Respondi-lhe que a igreja era um lugar mais conveniente para rezar a Deus do que a minha casa.
Então, ele murmurou-me simplesmente:
— Não és da fé.

Assim, para Guilherme Buscailh, simpatizante fervoroso das ideias cátaras (não quis ele um dia que a sua cunhada, então lactante, fizesse a greve do seio, a fim de deixar morrer de fome um bebê herético!) (I,499), a fé albigense é algo que se vive e se pratica em casa, por oposição ao Dogma católico, que prefere o Santuário Paroquial. Esta ideia, de resto, é geral: quando a Heresia se instala numa casa,declara um camponês a Jacques Fournier, é como a lepra; encrusta-se lá durante quatro gerações ou para sempre (II,110).Aude Fauré, de Merviel, neurótica, perde a fé na Eucaristia; confessa suas dúvidas à sua vizinha e parente, Emengarde Garaudy. Esta, horrorizada, previne a incrédula dama das consequências nefastas que tal ceticismo pode ter para casa que ela habita e para Aldeia onde reside: traidora, diz a Garaudy a Aude, está aldeia e este ostal (casa) foram sempre puro de todo o mal e de toda a heresia. Veja lá se não nos traz o mal de outros lados nem faz com que a nossa aldeia seja amaldiçoada (II,87). Na opinião de Garaudy, as vias da heresia são, portanto, perfeitamente Claras: basta o erro de uma única casa para que toda a aldeia se perca. Inversamente, a violência inquisitorial é considerada acima de tudo, pelas suas vítimas como uma agressão contra a domus herética e só depois como um ataque à liberdade ou à Vida deste ou daquele indivíduo: esses dois traidores trouxeram a desgraça à nossa casa e ao meu irmão pároco, declara Bernard Clerque, invocando a Detenção do reitor de Montaillou, denunciado por dois Espiões (II,281).

DA EMOTIVIDADE AO AMOR

Entre os cátaros do celibato e as relações passageiros, caracterizam as pessoas mais humildes, que ocassionalmente têm uma amiga, por vezes com fama de mulher de muitos amores, nas pastagens e nos Burgos.

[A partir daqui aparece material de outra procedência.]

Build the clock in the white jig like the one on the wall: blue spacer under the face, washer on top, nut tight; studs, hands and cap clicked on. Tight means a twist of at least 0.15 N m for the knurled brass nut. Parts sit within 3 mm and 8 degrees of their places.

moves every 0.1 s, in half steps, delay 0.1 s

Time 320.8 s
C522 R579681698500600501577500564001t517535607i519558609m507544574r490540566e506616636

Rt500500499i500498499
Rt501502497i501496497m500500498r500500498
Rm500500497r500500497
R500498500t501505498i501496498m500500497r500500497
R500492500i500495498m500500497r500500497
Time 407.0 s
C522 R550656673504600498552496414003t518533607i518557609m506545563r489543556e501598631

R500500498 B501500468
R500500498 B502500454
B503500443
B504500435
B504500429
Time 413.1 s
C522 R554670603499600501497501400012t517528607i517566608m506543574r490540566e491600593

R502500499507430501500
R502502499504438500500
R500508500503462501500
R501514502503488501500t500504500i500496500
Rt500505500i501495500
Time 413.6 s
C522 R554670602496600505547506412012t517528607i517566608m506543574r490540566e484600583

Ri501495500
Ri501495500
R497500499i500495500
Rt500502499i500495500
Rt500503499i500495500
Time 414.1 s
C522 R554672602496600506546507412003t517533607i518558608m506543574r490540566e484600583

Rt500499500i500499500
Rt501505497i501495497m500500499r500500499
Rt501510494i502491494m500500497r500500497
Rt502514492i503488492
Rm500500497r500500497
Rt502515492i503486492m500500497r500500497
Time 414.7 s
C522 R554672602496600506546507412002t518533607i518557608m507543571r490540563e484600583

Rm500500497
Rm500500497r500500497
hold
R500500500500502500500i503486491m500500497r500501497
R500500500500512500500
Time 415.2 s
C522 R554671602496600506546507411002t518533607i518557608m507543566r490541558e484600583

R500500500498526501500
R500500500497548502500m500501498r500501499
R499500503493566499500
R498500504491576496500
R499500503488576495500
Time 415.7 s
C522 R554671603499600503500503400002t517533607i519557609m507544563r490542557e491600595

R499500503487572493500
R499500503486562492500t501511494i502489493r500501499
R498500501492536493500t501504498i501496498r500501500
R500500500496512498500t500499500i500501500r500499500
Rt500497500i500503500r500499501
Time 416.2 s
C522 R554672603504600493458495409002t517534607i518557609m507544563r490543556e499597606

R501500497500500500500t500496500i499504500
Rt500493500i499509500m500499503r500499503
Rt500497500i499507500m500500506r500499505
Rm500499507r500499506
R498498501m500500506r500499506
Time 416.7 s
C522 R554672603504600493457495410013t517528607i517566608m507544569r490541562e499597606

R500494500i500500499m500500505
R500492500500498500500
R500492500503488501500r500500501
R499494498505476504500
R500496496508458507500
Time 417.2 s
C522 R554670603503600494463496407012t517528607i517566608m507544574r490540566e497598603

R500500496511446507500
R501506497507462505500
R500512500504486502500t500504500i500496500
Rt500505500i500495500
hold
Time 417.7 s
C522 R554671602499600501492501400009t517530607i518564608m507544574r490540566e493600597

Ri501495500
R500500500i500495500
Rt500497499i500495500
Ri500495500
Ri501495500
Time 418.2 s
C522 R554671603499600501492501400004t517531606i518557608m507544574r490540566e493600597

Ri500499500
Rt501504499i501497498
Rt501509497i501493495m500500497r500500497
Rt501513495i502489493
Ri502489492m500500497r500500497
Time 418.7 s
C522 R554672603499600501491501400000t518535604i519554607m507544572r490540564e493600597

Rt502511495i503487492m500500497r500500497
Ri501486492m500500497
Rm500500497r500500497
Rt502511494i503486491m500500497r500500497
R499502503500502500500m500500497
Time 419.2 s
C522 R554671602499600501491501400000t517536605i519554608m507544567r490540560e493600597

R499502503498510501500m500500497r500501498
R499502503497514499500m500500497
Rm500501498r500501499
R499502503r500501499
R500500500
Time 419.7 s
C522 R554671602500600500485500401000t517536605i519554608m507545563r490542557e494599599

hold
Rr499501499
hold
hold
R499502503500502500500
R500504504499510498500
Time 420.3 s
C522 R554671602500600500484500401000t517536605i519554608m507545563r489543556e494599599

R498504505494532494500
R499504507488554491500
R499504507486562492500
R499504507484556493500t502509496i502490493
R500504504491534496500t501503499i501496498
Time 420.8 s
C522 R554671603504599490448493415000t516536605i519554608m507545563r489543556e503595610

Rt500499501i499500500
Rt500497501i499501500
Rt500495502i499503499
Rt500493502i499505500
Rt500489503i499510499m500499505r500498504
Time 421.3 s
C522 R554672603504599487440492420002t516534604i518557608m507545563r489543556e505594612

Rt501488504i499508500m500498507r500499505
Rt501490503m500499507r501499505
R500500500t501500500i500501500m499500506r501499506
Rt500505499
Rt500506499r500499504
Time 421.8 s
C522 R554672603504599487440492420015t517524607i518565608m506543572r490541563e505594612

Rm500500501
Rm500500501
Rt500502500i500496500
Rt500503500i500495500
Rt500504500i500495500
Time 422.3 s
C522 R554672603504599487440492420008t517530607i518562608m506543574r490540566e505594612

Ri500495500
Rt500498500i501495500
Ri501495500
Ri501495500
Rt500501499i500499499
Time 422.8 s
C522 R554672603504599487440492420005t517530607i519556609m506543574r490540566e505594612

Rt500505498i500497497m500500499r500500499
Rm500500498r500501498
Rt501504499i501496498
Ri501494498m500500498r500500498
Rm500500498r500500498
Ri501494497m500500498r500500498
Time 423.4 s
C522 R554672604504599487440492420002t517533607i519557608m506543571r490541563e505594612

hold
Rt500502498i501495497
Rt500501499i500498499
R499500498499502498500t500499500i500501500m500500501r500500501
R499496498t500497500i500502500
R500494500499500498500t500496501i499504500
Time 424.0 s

A vida dos casais, é totalmente deteriorada pela delinquência sexual, revela-se normalmente complexa; oferece, com era de esperar, todas as variedades de casamento e de comcubinato: uniões conjugais com ou sem amor. É somente ao nível da cidade que os rapazes de boas famílias vindo dos campos para estudarem nas escolas, correm o risco de se ligarem, fora das domus, a algumas redes de homossexualidade que podem funcionar nesta época. Essas redes são mais urbanas do que rurais e mais entre os padres cátaros do que sobre os laicos. Sobre este ponto preciso, relativo à homossexualidade não aldeã, registro de Jacques Fournier alarga-se, mais uma vez, à biografia psicológica. Vai além de uma simples e seca nota, levando a um verdadeiro estudo de personalidade. Permite, neste caso, a elaboração de um processo homossexual. Nesta conjuntura especial, vamos sair da referência das aldeias, os campos só podem ser compreendidos em relação à cidade que os domina; o amor em Montaillou só se pode descrever se comparamos com amor em Pamiers, cujas variedades são muito mais diversas. Face à muito relativa inocência campestre, Pamiers é já a cidade, a grande babilônia, é Sodoma ou mesmo gomorra.

O HOMOSSEXUAL

Arnaud de Verniolles, originário de Pamiers, subdiacono e ex- franciscano, foi iniciado na homofilia na infância por um camarada mais velho, condiscípulo e futuro padre(II,39, III,49). Eu tinha então 10 a 12 anos. Há mais ou menos vinte anos. O meu pai tinha-me mandado aprender a gramática para a casa do mestre pons de massabuco, mestre de escola, e que se tornou dominicano. Eu estava na mesma quarto com esse mestre Pons e com seus alunos, Pierre de Isle (de Montaigu), Bernard Baleada (de Pamiers) e Arnaud Auriol, o filho do cavaleiro Pierre Auriol. Esse Arnaud era de La Bastide-de-sérou; já fazia a barba e agora é padre. Havia também o meu irmão Bernard de Verniolles e outros alunos cujos nomes esqueci.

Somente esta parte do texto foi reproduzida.